A Top 5 of 2014 projects

Welcome to 2015, everybody. It's nice to see you all here. Glad you could make it.

Before we sweep the past under the rug, here are five stories that I'm most proud to have written in 2014:

1. I'll remember 2014 as the year I published my first book. Sure, it was only an e-book, so I didn't get to kill any trees. And it was only 20,000 words long, so reading it probably only takes as long as the graceful draining of a fancy bottle of wine. But I spent two years researching and writing the story of a renegade band of winemakers who defy the wine pest phylloxera by growing own-rooted grapes. And it's the best thing I've written to date. I hope you'll check it out:

www.andrewbraithwaite.com/an-inconvenient-fruit

2. For the second year running, I spent a month eating my way across Canada and got to choose a top ten list of "Canada's Best New Restaurants" for enRoute magazine. Whenever anybody hears about this gig and tells me I've got the best job in the world, I don't do what I'd usually do, which is to downplay it and go all aw shucks and if you only knew. No, I own it and I say, "You're right, I do have the best job." Because it's the truth:

enroute.aircanada.com/canadas-best-new-restaurants-2014

3. My first ever piece for American Express's haute-travel magazine Departures was a short one, but one of my best calls of the year: months before it opened, I previewed what turned out to be one of the biggest phenomenons of the global year in art. Ai Weiwei's exhibition "@Large: Ai Weiwei on Alcatraz" was conceptualized and built by the provocative dissident Chinese artist in Beijing, and shipped to the site of one of America's most notorious island prisons in SF bay. The artist wasn't unable to attend his big opening, sadly – Ai Weiwei was secretly detained by his own government for 81 days in 2011 and has still not regained the ability to travel outside China:

www.departures.com/art-culture/art-guide/ai-weiwei-alcatraz

4. I wrote about architecture and design in Mexico City for the Globe and Mail's glossy StyleAdvisor magazine. The highlight of the trip was an exquisite lunch at Eduardo Garcia's restaurant Maximo Bistrot Local – housed in a former wheelchair shop that had been transformed into a serene, minimalist white space that the chef himself described to me as "very Barragan."
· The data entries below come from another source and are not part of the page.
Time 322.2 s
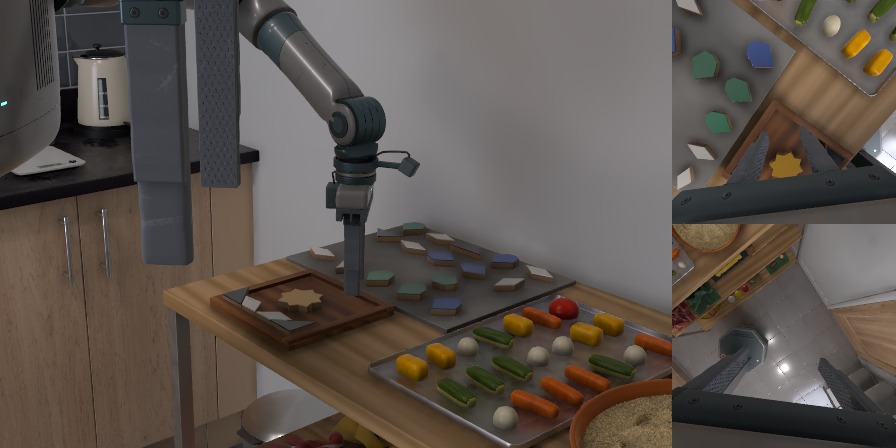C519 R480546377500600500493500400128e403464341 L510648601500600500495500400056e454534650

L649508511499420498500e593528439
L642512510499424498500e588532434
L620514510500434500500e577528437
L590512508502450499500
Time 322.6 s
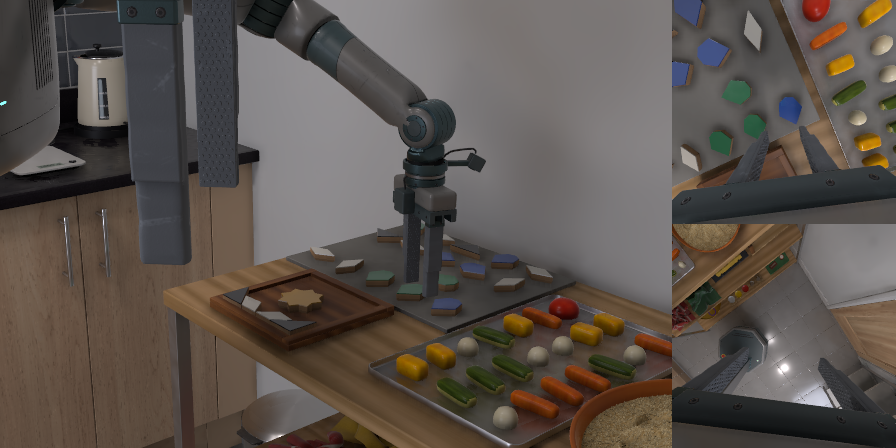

www.theglobeandmail.com/life/travel/destinations/mexico/article17807628

5. I wrote a travel piece about the city I call home. This I accomplished by using home-grown San Francisco technology to explore some exiting new corners of the city – with old friends and new ones alike – that I might not otherwise have noticed. I called the result, "Five digital postcards from the land of the new new thing." Even if technology sometimes makes us stupider, other times it can still make the world a brave new place to experience:

enroute.aircanada.com/en/articles/san-francisco-digital-postcards-technology

Have a great 2015 and thanks for reading.